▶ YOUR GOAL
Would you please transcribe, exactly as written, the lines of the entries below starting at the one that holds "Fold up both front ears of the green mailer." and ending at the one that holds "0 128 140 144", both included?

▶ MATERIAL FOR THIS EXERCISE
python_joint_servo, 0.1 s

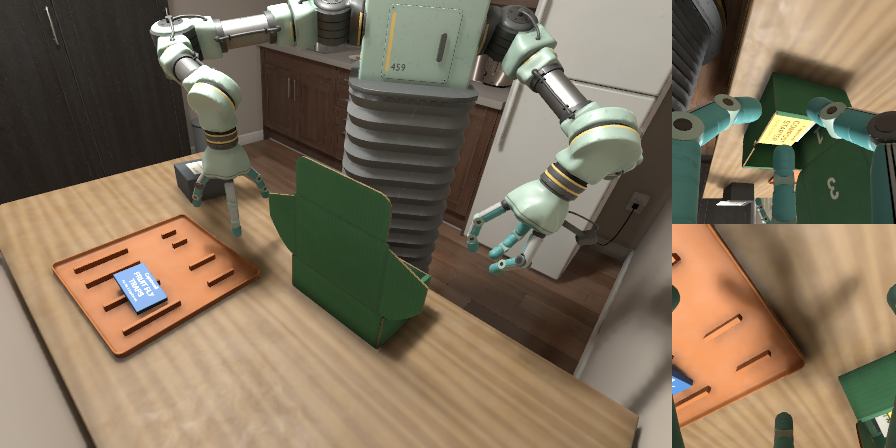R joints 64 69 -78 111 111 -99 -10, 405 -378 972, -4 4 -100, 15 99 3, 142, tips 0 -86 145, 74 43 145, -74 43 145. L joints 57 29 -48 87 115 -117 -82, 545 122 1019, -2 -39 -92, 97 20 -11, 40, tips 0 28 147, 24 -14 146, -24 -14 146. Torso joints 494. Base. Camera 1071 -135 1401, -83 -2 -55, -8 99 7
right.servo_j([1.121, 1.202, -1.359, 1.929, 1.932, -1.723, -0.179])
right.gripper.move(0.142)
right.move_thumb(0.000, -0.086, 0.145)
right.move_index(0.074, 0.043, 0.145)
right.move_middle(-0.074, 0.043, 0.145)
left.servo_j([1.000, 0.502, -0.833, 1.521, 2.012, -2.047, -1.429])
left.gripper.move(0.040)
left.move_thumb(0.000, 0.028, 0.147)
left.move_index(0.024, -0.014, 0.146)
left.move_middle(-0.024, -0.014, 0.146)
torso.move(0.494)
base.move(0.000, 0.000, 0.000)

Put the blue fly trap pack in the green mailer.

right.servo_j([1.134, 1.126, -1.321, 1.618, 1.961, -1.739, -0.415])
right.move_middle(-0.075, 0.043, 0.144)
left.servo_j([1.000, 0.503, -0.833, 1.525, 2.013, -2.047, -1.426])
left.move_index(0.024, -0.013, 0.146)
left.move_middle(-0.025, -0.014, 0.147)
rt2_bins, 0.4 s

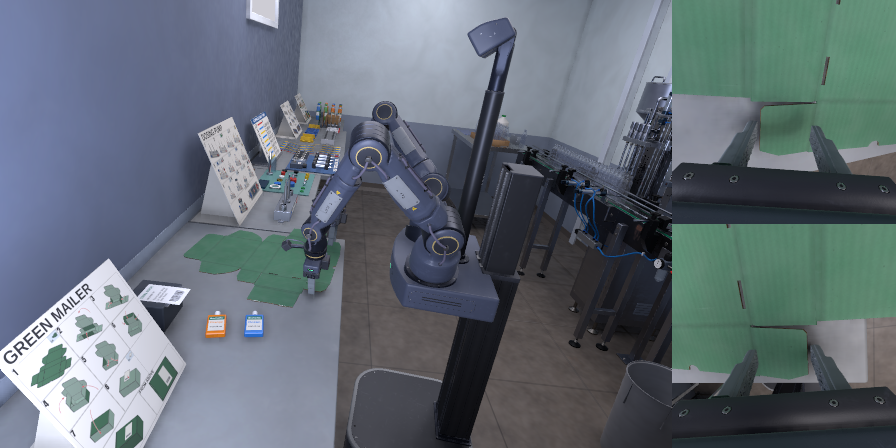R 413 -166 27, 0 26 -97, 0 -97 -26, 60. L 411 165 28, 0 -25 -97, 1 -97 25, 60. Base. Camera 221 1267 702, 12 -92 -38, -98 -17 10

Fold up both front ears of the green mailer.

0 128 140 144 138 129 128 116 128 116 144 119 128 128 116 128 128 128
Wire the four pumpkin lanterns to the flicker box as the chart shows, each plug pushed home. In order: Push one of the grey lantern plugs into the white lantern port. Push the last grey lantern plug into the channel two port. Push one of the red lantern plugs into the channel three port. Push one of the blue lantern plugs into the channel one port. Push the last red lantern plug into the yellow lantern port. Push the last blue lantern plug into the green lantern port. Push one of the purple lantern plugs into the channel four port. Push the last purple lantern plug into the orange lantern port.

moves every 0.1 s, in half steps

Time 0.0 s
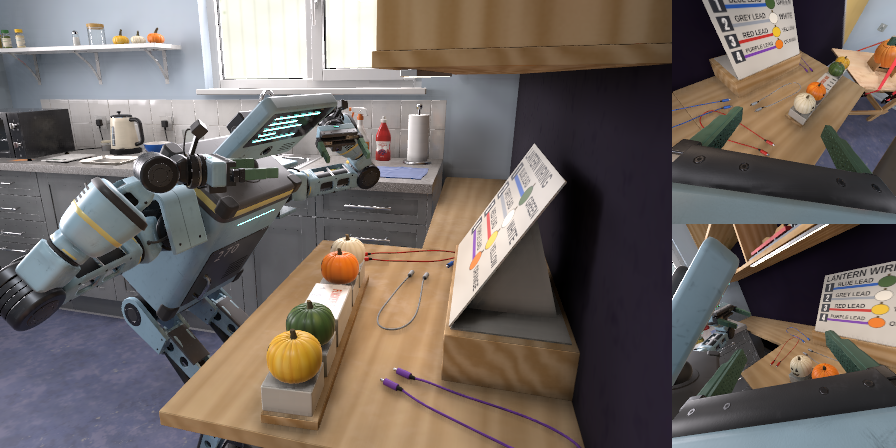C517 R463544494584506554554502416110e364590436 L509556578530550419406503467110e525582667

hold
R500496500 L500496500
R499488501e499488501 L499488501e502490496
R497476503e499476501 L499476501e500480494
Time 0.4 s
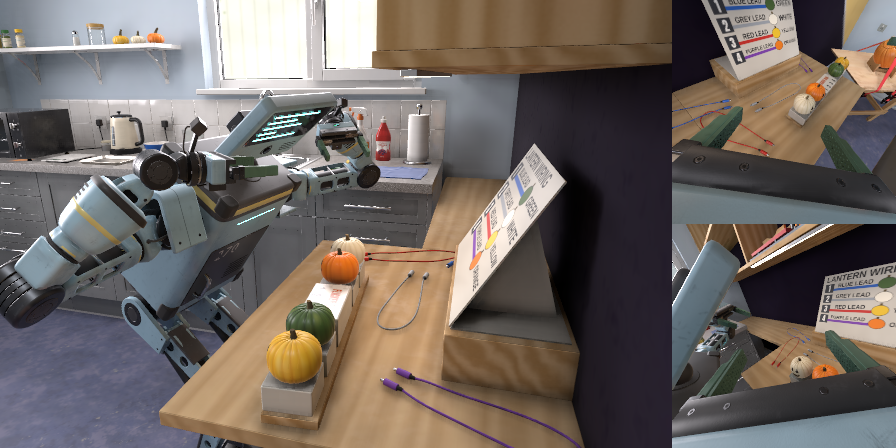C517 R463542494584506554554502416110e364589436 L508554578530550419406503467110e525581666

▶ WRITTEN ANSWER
Fold up both front ears of the green mailer.

0 128 140 144 138 129 128 116 128 116 144 119 128 128 116 128 128 128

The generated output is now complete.